Five Days with Kay Ryan: Day 1- Blandeur
Kay Ryan is kind of a black and white figure in poetry. You either love her wit and little geodes of poems, or you hate her for the silliness and almost childishness of her poems. Or something like that. To be honest, I think I was born into the first category, so I can’t exactly say what people don’t like about her for sure. I know that I’ve heard from professors and students alike that they don’t get the appeal. Thus begins this 20-day excursion into Kay Ryan’s work.
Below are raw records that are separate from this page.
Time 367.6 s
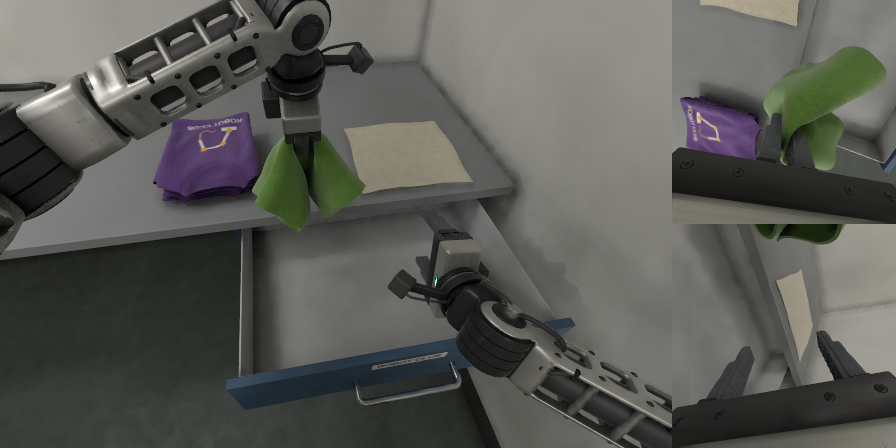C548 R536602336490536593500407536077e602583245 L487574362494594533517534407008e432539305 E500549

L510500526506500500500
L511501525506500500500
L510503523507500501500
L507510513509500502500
The poem “Blandeur” originally appeared in The New Yorker (so perhaps jealousy is a factor in not liking Ryan’s work) and then her book Say Uncle.
Blandeur
If it please God,
let less happen.
Even out Earth’s
rondure, flatten
Eiger, blanden
the Grand Canyon.
Make valleys
slightly higher,
widen fissures
to arable land,
remand your
terrible glaciers
and silence
their calving,
halving or doubling
all geographical features
toward the mean.
Unlean against our hearts.
Withdraw your grandeur
from these parts.
—
What I love about this poem isn’t necessarily the witty title (as opposed to grandeur) or the witty little rhymes, or the mention of a greater entity which might be pleased by little ol’ us, but the extended metaphor of the yin and yang. Everyone complains about the bad things that happen, but without the negative a positive isn’t really possible, only a sense of sameness, of blandeur. This is probably Ryan’s most anthologized poems.